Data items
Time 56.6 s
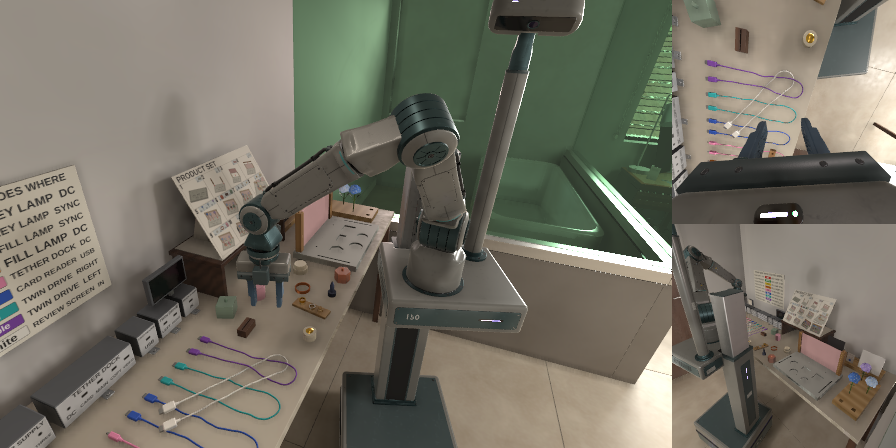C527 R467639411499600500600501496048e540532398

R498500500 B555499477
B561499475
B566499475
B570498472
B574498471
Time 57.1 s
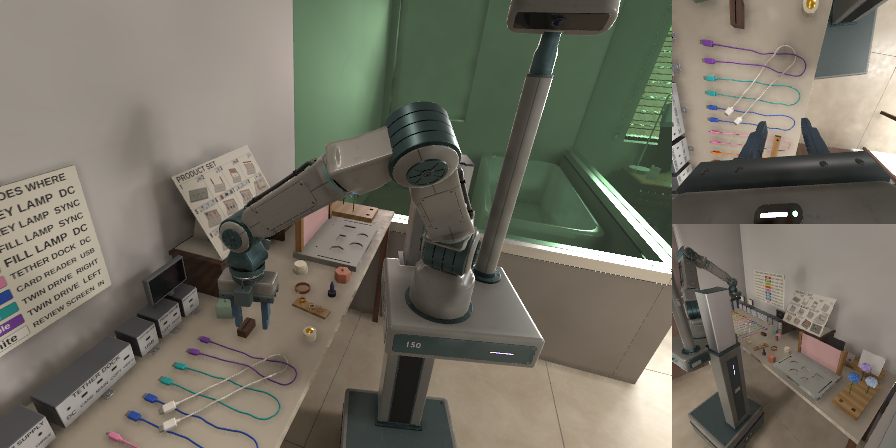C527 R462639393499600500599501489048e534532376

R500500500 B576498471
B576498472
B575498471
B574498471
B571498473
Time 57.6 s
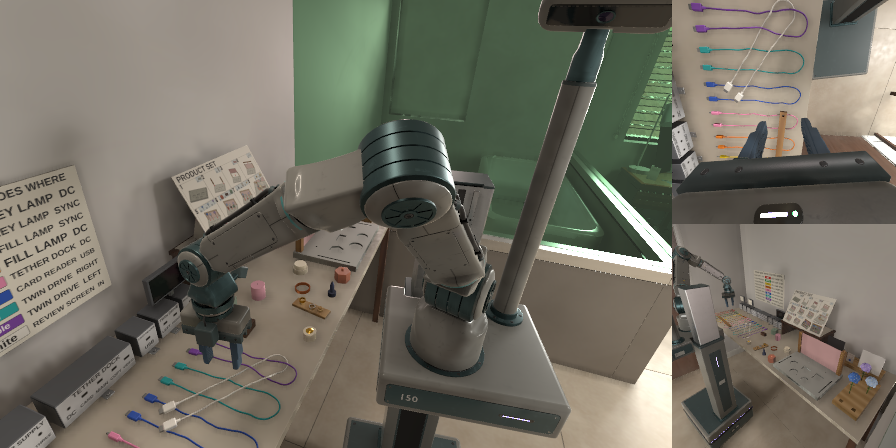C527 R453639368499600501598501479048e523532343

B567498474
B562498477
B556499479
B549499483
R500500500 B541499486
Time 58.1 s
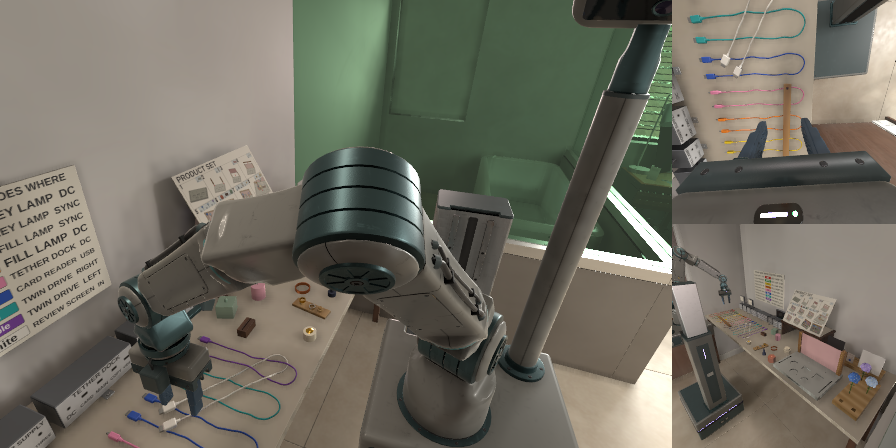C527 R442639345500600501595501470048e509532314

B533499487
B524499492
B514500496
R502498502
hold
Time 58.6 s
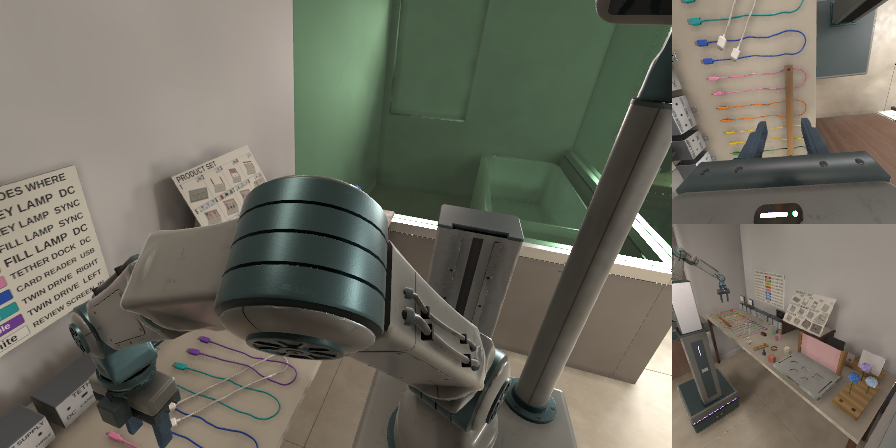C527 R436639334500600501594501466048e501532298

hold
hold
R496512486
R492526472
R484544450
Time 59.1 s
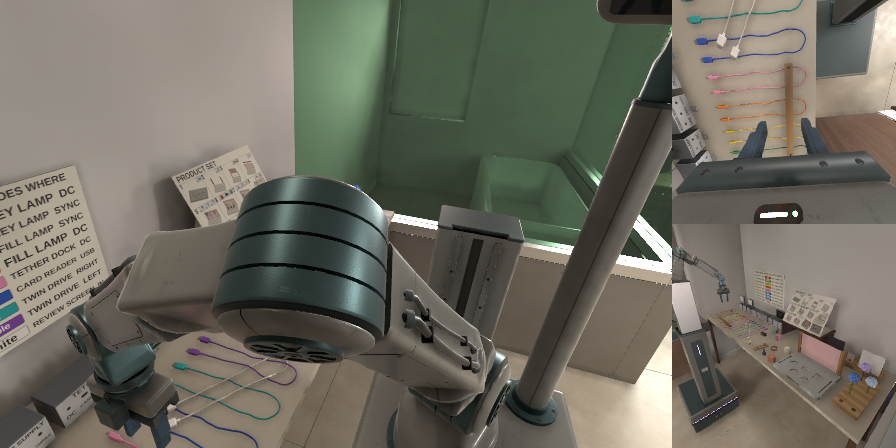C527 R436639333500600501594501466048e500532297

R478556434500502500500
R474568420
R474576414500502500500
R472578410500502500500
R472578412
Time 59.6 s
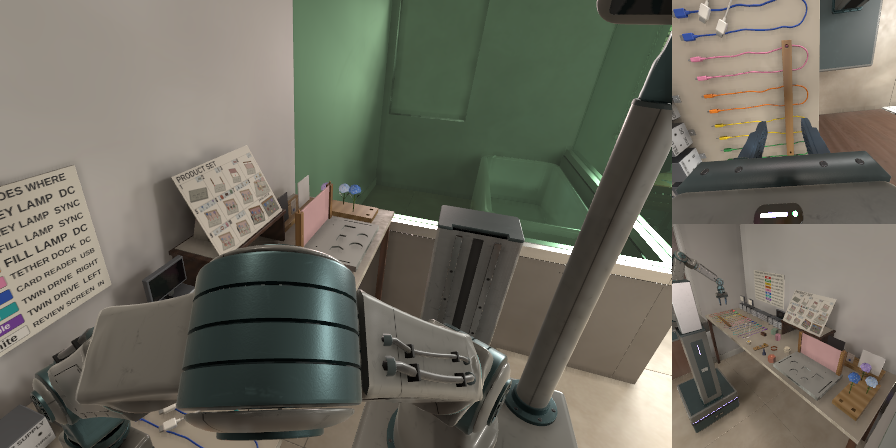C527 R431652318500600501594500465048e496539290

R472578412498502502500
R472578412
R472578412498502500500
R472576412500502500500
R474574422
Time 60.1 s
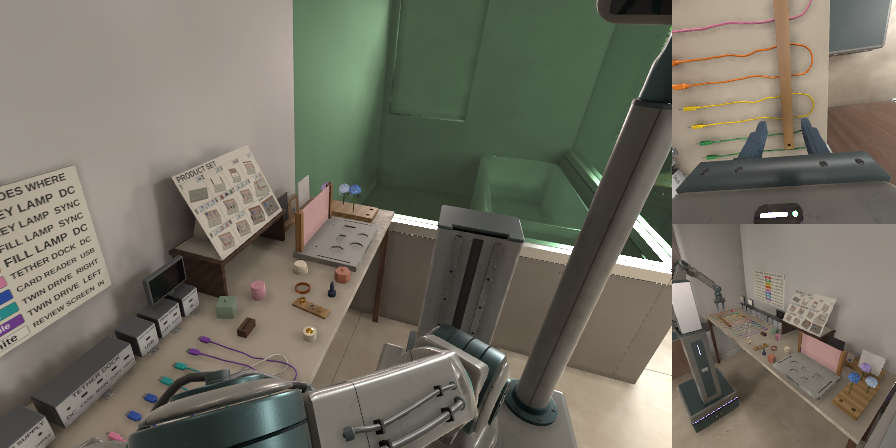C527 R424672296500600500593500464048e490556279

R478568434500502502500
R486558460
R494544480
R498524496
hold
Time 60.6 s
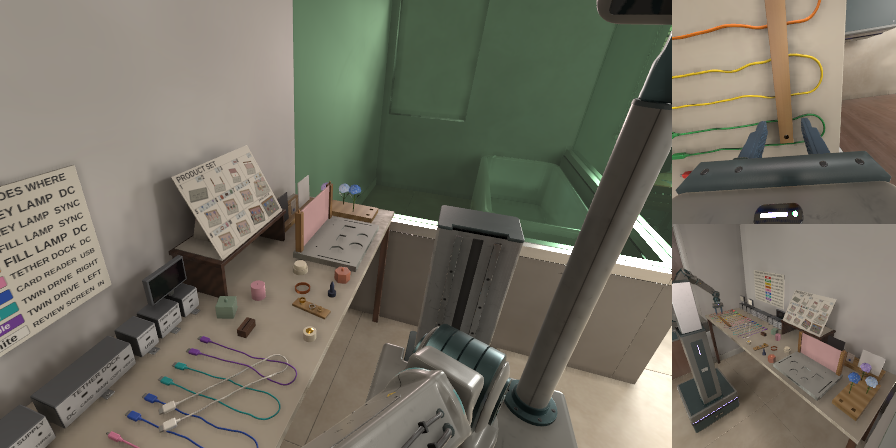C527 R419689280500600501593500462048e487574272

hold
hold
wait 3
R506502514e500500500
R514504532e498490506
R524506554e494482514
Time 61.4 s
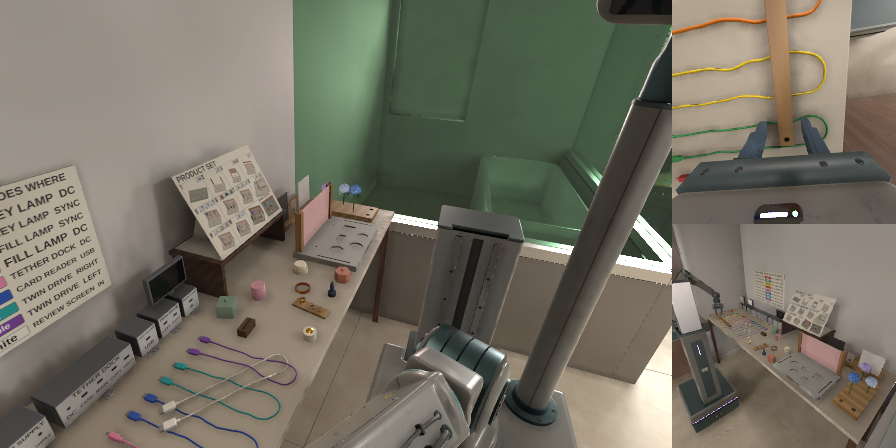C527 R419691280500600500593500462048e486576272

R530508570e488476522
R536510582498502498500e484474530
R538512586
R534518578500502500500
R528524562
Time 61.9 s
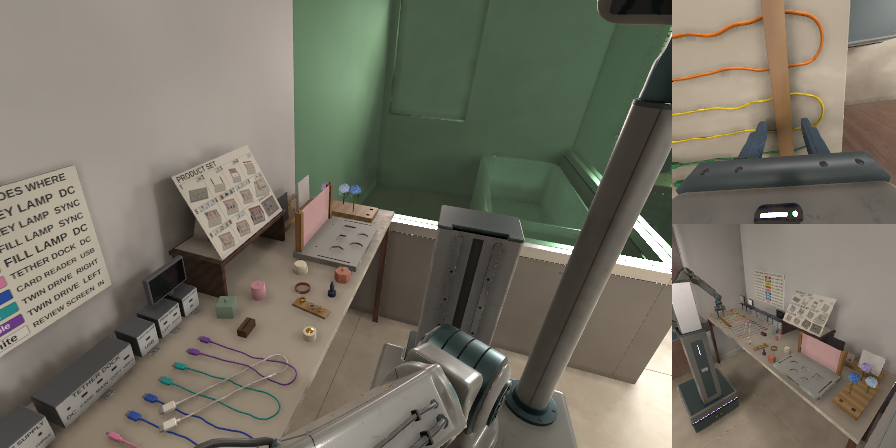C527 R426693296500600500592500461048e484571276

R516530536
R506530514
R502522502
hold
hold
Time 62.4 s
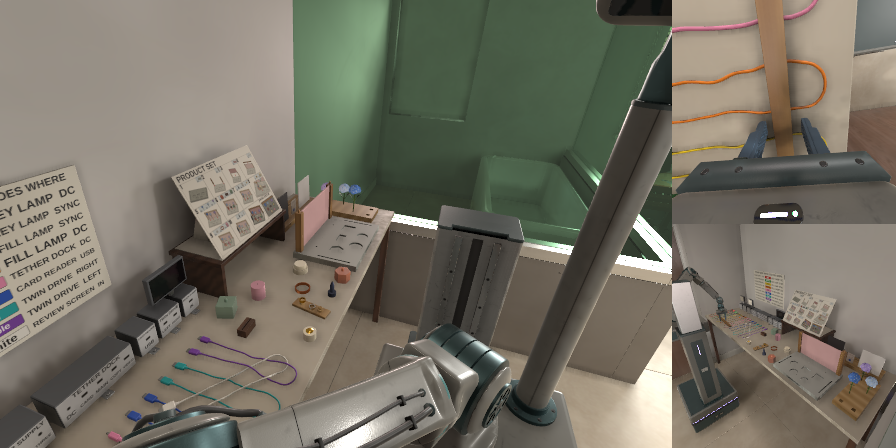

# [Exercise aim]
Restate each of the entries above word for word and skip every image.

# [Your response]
Time 56.6 s
C527 R467639411499600500600501496048e540532398

R498500500 B555499477
B561499475
B566499475
B570498472
B574498471
Time 57.1 s
C527 R462639393499600500599501489048e534532376

R500500500 B576498471
B576498472
B575498471
B574498471
B571498473
Time 57.6 s
C527 R453639368499600501598501479048e523532343

B567498474
B562498477
B556499479
B549499483
R500500500 B541499486
Time 58.1 s
C527 R442639345500600501595501470048e509532314

B533499487
B524499492
B514500496
R502498502
hold
Time 58.6 s
C527 R436639334500600501594501466048e501532298

hold
hold
R496512486
R492526472
R484544450
Time 59.1 s
C527 R436639333500600501594501466048e500532297

R478556434500502500500
R474568420
R474576414500502500500
R472578410500502500500
R472578412
Time 59.6 s
C527 R431652318500600501594500465048e496539290

R472578412498502502500
R472578412
R472578412498502500500
R472576412500502500500
R474574422
Time 60.1 s
C527 R424672296500600500593500464048e490556279

R478568434500502502500
R486558460
R494544480
R498524496
hold
Time 60.6 s
C527 R419689280500600501593500462048e487574272

hold
hold
wait 3
R506502514e500500500
R514504532e498490506
R524506554e494482514
Time 61.4 s
C527 R419691280500600500593500462048e486576272

R530508570e488476522
R536510582498502498500e484474530
R538512586
R534518578500502500500
R528524562
Time 61.9 s
C527 R426693296500600500592500461048e484571276

R516530536
R506530514
R502522502
hold
hold
Time 62.4 s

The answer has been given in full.